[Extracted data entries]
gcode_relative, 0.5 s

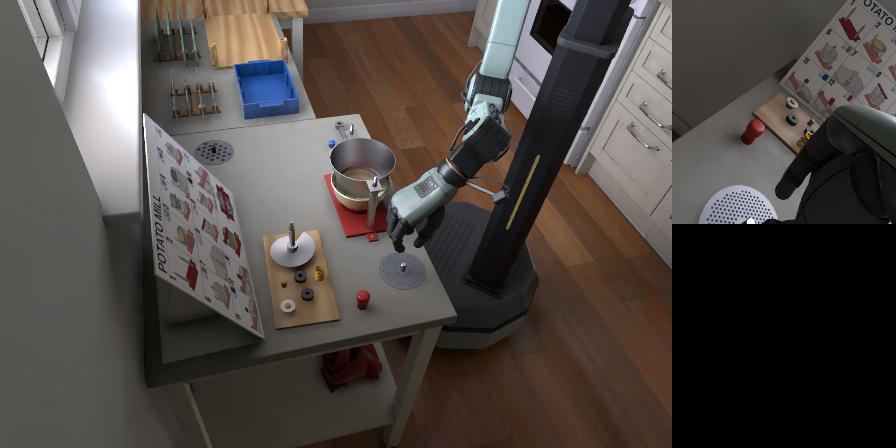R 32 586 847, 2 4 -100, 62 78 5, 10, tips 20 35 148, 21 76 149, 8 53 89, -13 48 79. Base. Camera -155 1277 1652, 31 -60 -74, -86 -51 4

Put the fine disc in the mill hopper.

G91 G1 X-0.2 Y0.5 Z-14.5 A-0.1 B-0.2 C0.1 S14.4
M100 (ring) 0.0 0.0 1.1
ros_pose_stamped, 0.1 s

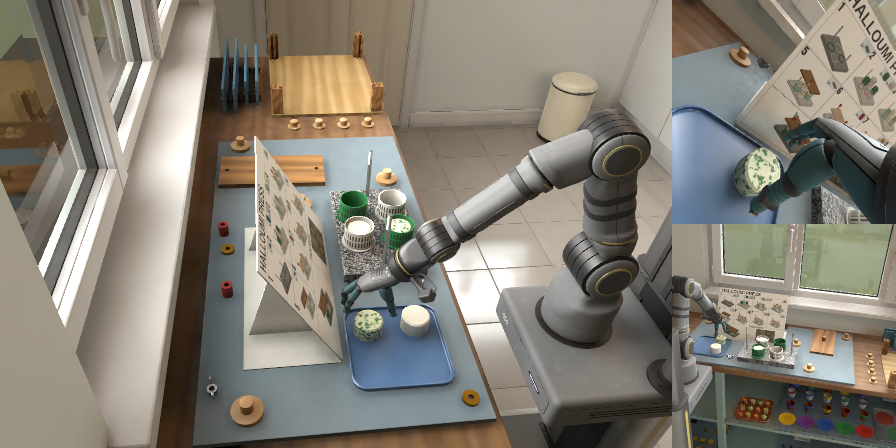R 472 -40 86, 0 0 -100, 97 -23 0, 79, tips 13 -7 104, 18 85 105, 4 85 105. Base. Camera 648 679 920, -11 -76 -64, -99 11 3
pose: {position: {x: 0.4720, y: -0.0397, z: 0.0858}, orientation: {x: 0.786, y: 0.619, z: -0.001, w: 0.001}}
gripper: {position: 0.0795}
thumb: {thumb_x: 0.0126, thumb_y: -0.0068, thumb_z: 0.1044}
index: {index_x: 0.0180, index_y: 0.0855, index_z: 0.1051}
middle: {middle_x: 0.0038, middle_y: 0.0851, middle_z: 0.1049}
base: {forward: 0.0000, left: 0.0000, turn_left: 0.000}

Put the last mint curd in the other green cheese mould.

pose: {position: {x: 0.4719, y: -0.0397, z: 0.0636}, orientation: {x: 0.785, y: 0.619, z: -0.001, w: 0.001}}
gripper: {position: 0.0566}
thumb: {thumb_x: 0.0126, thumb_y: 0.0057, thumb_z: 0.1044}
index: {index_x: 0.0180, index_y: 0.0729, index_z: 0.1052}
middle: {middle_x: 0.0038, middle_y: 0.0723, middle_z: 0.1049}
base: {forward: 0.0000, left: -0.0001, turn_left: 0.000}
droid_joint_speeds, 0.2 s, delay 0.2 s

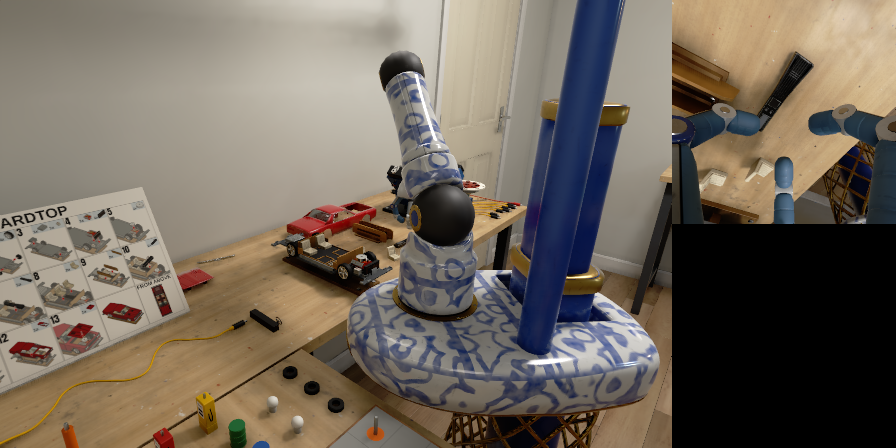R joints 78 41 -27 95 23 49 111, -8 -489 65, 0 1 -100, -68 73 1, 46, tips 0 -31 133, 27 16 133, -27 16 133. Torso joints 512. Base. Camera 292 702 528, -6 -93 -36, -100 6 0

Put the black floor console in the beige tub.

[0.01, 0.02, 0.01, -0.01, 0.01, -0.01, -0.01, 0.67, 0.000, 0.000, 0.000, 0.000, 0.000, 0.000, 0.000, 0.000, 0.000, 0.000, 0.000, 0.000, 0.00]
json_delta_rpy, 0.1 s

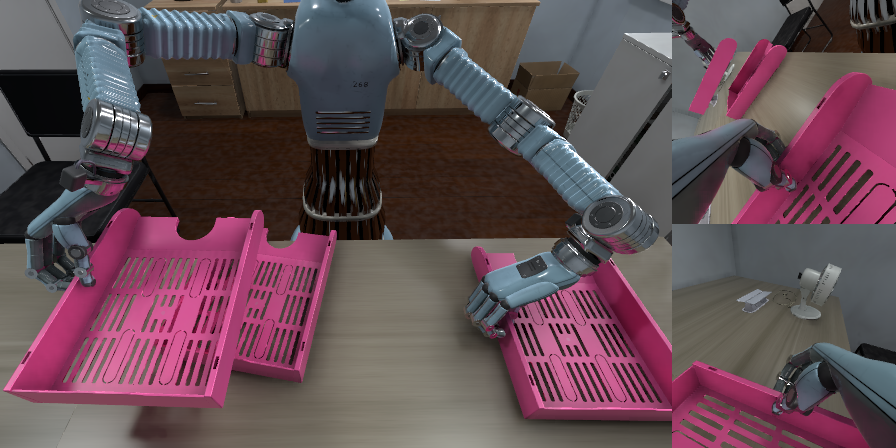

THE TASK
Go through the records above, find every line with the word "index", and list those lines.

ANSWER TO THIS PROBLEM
index: {index_x: 0.0180, index_y: 0.0855, index_z: 0.1051}
index: {index_x: 0.0180, index_y: 0.0729, index_z: 0.1052}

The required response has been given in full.